Wali Kota Umar Zunaidi Hasibuan menyampaikan kata sambutannya.

Tebingtinggi, Lintangnews.com | Wali Kota Umar Zunaidi Hasibuan membuka resmi rapat koordinasi (rakor) Dewan Ketahanan Pangan Kota Tebingtinggi Tahun 2018, Selasa (13/11/2018) bertempat di Gedung Hj Sawiyah.

Dengan narasumber Bilter Sirait selaku Ketua Dewan Ketahanan Pangan Provinsi Sumatera Utara dan Agnes Imelda Manurung tim teknis Dewan Ketahanan Pangan Provinsi.

Serta narasumber Kadis Ketahan Pangan dan Peternakan, Marimbun Marpaung selaku Ketua Pokja Bidang Ketersedian dan Kerawanan Pangan, Kadis Perdagangan, Gul Bakhri Siregar Ketua Pokja Bidang Ditribusi dan Akses Pangan dan Kadis Kesehatan, Nanang Fitra Aulia Ketua Pokja Bidang Konsumsi Mutu dan Keamanan Pangan dan Gizi.

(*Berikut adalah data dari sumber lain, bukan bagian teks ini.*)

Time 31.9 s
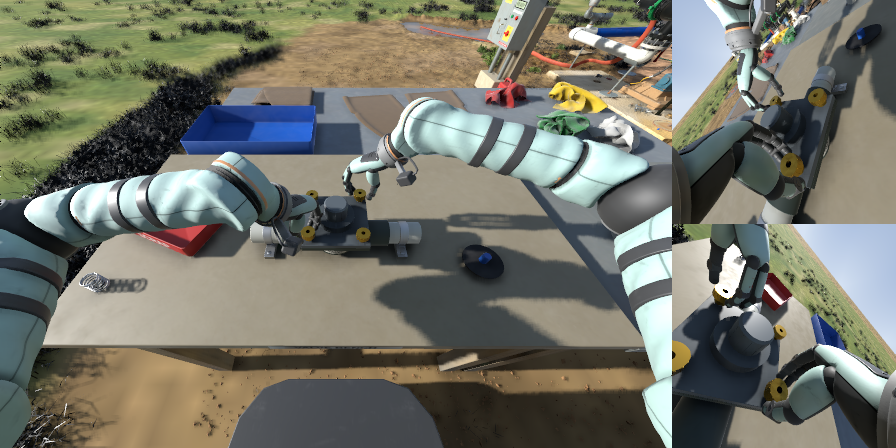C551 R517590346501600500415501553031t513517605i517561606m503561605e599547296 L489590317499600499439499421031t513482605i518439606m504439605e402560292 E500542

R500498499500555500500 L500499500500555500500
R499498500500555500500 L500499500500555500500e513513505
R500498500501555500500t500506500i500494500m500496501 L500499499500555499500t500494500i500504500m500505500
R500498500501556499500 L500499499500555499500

Wali Kota dalam sambutannya mengatakan, rapat ini penting dalam hidup kehidupan yang menjadi dasar utama.

“Kita lihat yang baru-baru ini terjadi bencana alam di Palu dan Donggala karena tidak adanya ketersediannya pangan, sehingga orang-orang melakukan penjarahan. Orang yang semula hidupanya dalam keadaan damai dan aman, tapi pada suatu saat adanya tekanan dari pada alam/bencana mereka berubah. Dan ini tidak hanya terjadi di Indonesia saja, tapi di luar negeri pun juga sama,” sebut Umar Zunaidi.

Selanjutnya Wali Kota mengatakan keterkaitan dengan ketahanan pangan, Pemko Tebingtinggi mengikat MoU atau nota kesepahaman dengan Kabupaten Serdang Bedagai (Sergai) dan nantinya dengan Kabupaten lainnya.

Pasalnya, bagaimanapun harus ada jaminan ketersediaan pasokan pangan, karena menyangkut kelangsungan hidup orang banyak.

“Mekanisme harus dibentuk, distribusi harus cepat dan tepat sasaran, kita harus memastikan semua itu dengan sebaik-baiknya. Mengenai kualitas dan mutu, ini juga merupakan bagian yang harus kita perhatikan dan menginginkan di Tebingtinggi produk-produk yang sehat (organik),” paparnya.

Kadis Ketahanan Pangan dan Peternakan Provinsi Sumut diwakili Bilter Sirait mengatakan, harus meningkatkan ketahan pangan, ditribusi serta kualitas guna memenuhi gizi masyarakat yang seimbang.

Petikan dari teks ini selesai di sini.